Op 25 oktober 2022 heeft de voorzieningenrechter van de Rechtbank Amsterdam uitspraak gedaan in een zaak waarin een alleenstaande moeder met kinderen verzocht om een voorlopige voorziening. De gemeente Amsterdam had eerder besloten om de tijdelijke opvang van de moeder te beëindigen per 28 februari 2022, gebaseerd op de landelijke richtlijn voor opvang van dak- en thuisloze mensen. De moeder, die sinds november 2021 in de opvang verbleef, maakte bezwaar tegen dit besluit en vroeg de voorzieningenrechter om de opvang niet te beëindigen totdat er een beslissing op haar bezwaar was genomen.
De voorzieningenrechter had eerder op 22 maart 2022 al een voorlopige voorziening toegewezen, waarbij de gemeente werd opgedragen de noodopvang niet te beëindigen tot twee weken na de beslissing op bezwaar. De gemeente had vervolgens de opvang verlengd tot twee weken na de beslissing op bezwaar, maar de moeder vreesde dat zij en haar zoon op straat zouden komen te staan zonder adequate alternatieve huisvesting.

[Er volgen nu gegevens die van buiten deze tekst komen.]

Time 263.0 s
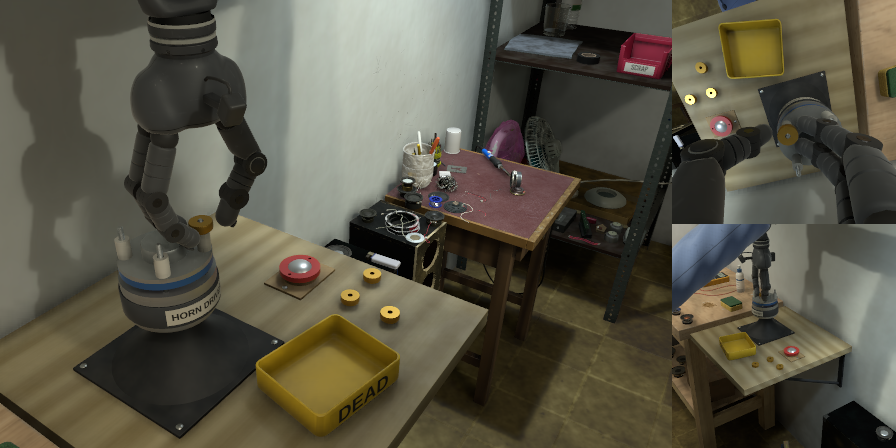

In de zitting op 25 oktober 2022 heeft de voorzieningenrechter de belangen van de moeder zwaarder laten wegen dan die van de gemeente. De voorzieningenrechter heeft besloten dat de gemeente de opvang van de moeder niet mag beëindigen tot zes weken na de uitspraak op het beroep. Tevens is de gemeente veroordeeld tot het vergoeden van het griffierecht en de proceskosten van de moeder. De uitspraak benadrukt de noodzaak van adequate opvang voor kwetsbare groepen, zoals alleenstaande moeders met kinderen, en de verantwoordelijkheden van de gemeente in deze context.